Predictive Model Structure :
- Root or Internal Node : Represent a feature.
- Leaf Node : Represent the target value.
- Branch : Represents a decision rule.
Type of Decision Trees :
- Classification Trees : The target variable takes categorical values (e.g., male/female).
- Regression Trees : The target variable takes continuous values (e.g., temperature).
How to construct a decision tree ?
Given a dataset, the algorithm :
- Searches for the best rule to split (Gini Index & Information Gain) samples that are dissimilar.

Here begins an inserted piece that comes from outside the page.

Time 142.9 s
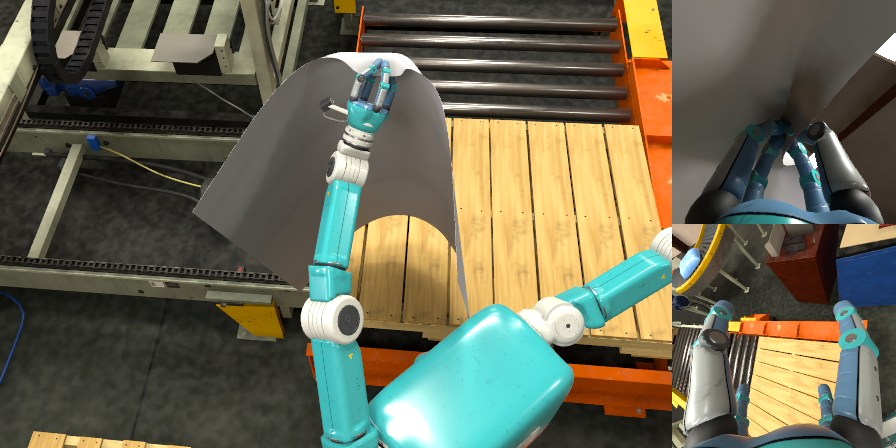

- Repeats the process until the leaves (partitions) reach a certain degree homogeneity.
Limitations :
- Unstable : A small change in the data can lead to a large change in the structure of the obtained decision tree.
- Greedy search : Tree construction has no backtracking, as searching in the space of ALL possible trees is computationally infeasible.
- Relatively Inaccurate : Many other models, such as Support Vector Machines and Neural Networks, often perform better on similar data.
Solutions : Decision Tree Ensembles
- Random Forest : Combines multiple decision trees to reduce overfitting and improve accuracy.
- Gradient Boosting (e.g., XGBoost) : Builds an ensemble of trees sequentially, where each tree corrects errors made by previous trees.